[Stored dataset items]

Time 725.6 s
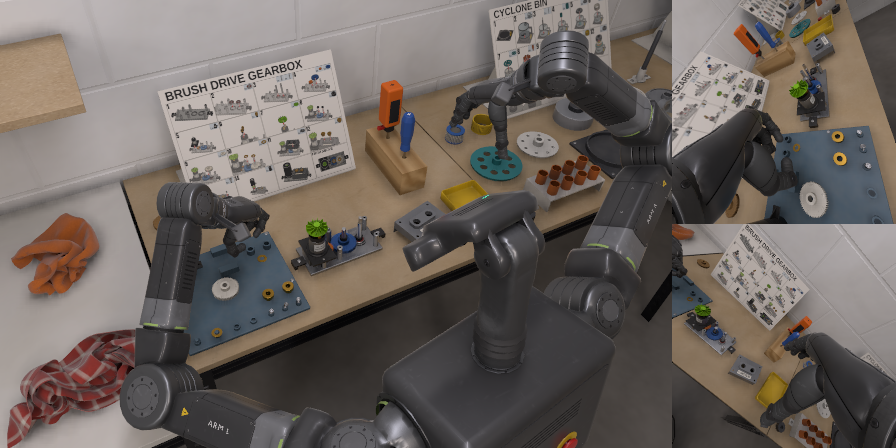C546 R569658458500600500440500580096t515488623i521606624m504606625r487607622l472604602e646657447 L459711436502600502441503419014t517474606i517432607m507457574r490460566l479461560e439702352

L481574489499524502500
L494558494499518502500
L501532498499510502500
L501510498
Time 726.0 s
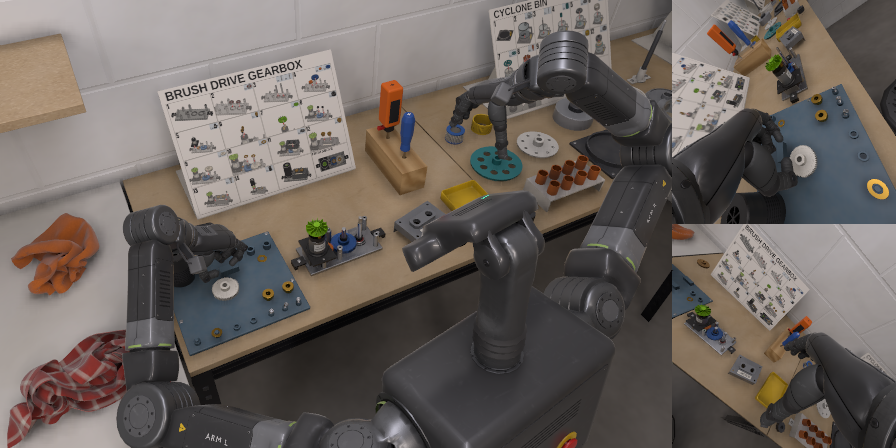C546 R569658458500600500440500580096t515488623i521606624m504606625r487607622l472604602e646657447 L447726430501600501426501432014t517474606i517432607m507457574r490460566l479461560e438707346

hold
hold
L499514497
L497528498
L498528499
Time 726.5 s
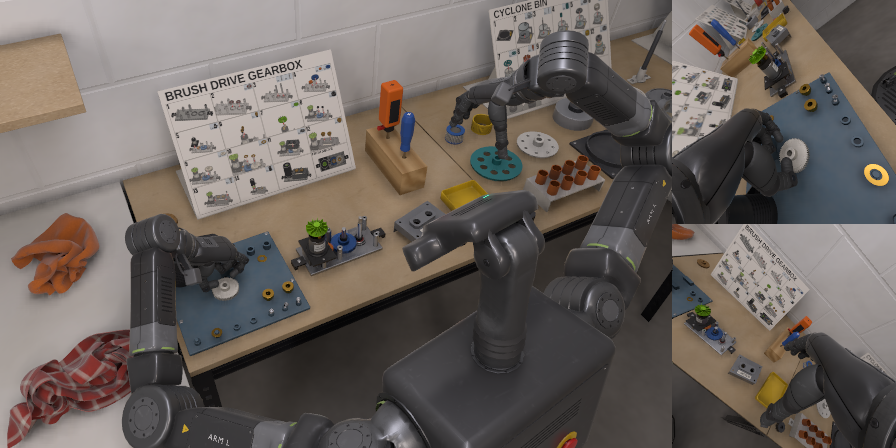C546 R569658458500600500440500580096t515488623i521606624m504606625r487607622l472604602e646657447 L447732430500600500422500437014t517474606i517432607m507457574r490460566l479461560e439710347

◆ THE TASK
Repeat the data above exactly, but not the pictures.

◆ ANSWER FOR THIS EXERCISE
Time 725.6 s
C546 R569658458500600500440500580096t515488623i521606624m504606625r487607622l472604602e646657447 L459711436502600502441503419014t517474606i517432607m507457574r490460566l479461560e439702352

L481574489499524502500
L494558494499518502500
L501532498499510502500
L501510498
Time 726.0 s
C546 R569658458500600500440500580096t515488623i521606624m504606625r487607622l472604602e646657447 L447726430501600501426501432014t517474606i517432607m507457574r490460566l479461560e438707346

hold
hold
L499514497
L497528498
L498528499
Time 726.5 s
C546 R569658458500600500440500580096t515488623i521606624m504606625r487607622l472604602e646657447 L447732430500600500422500437014t517474606i517432607m507457574r490460566l479461560e439710347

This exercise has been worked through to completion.